Don’t Sleep on Human Training As a Growth Engine
There are a few unambiguous truths in the modern workplace experience, including these: first, AI will change how people work, and second, the pool of people looking for work and the pool of jobs available do not neatly overlap. Two new research findings may offer employees and workers a win-win solution: Upskill your current employees and offer training to news ones.
Omdia analyst Mila D’Antonio recently posted about five barriers hampering AI adoption in the enterprise. Among them, 38% of people surveyed cited limited employee training or adoption, while 37% cited a lack of skilled AI experts. Two out of the five biggest factors came down to a lack of adequately trained people.

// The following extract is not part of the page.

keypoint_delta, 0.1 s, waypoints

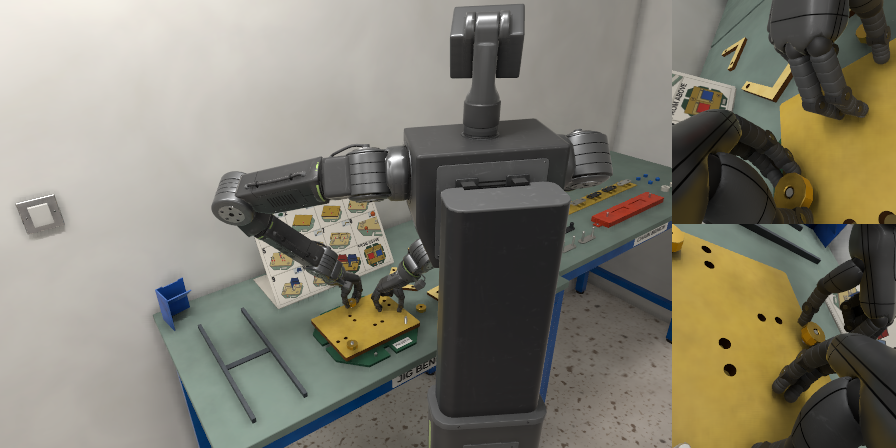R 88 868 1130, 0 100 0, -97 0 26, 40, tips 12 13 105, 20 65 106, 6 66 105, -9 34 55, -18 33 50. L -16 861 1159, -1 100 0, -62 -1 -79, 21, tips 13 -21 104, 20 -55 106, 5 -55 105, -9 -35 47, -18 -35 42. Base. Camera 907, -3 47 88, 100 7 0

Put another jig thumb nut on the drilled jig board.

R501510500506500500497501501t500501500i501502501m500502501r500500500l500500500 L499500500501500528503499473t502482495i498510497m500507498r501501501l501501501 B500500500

And this week, McKinsey released its latest McKinsey American Opportunity Survey (AOS). It identifies a few big factors shaping the global workforce:
Prior McKinsey research has revealed that advanced economies around the world share the persistent problem of tight labor markets, including in infrastructure development and construction. Aging populations have put more pressure on labor pools, and even against a backdrop of uncertainty, there is persistent demand for workers in specific areas, such as healthcare. McKinsey Global Institute research suggests that by 2030, roughly 10 percent of the American workforce may need to switch occupations.
And notes that Americans are both more inclined to change jobs than their European counterparts, but they’ve identified a big obstacle to doing so:
Of employed respondents willing to change occupations and open to a new job, 45 percent say that their need for more or different work experience, relevant skills, credentials, or education was the top barrier to finding a new job. Of those employed respondents who are unwilling to change occupations but looking, planning to look, or open to looking for new jobs, 28 percent identify the same top barrier. This need for upskilling is far and away the top obstacle to occupational change that respondents cite.
The decline of workplace training has emerged as a handicap for the American workforce. In 2022, Politico reported that the country had historically spent less training its workers and done so less effectively than other developed nations:
Prior to the pandemic, the U.S. spent just 0.03 percent of its GDP on worker training, a POLITICO analysis of the most recent data from the Organization for Economic Cooperation and Development found. That’s less than a third of what OECD nations spent on average, or 0.10 percent.
As a result, post-pandemic, there are chronic skills gaps in the job market. And a decline in on-the-job training hurts workplace productivity and performance. As Business Insider reported in November 2024:
“Most companies want employees to ‘hit the ground running’ and use apps, AI, and training videos to avoid disrupting another employee’s flow or for the lack of staff to train someone new or help someone learn a new skill,” Ana Goehner, a career strategist and HR professional, said.
That may work in some instances, but in others, instead of hitting the ground running, workers find themselves perpetually zig-zagging, unable to break into a full sprint.
According to Gallup, the zig-zag leads to a lack of employee productivity that costs $8.8 trillion per year.
So employee training — whether to re- or upskill current employees or invest more time and training for new ones — could tackle two issues: employees wanting more skills and employers wanting people with the right skills. Spending real, human resources on time and training could reap tremendous savings — whether from AI-infused gains in productivity or engagement-empowered gains in productivity. And it leaves us with a better-trained and flexible workforce. Win-win.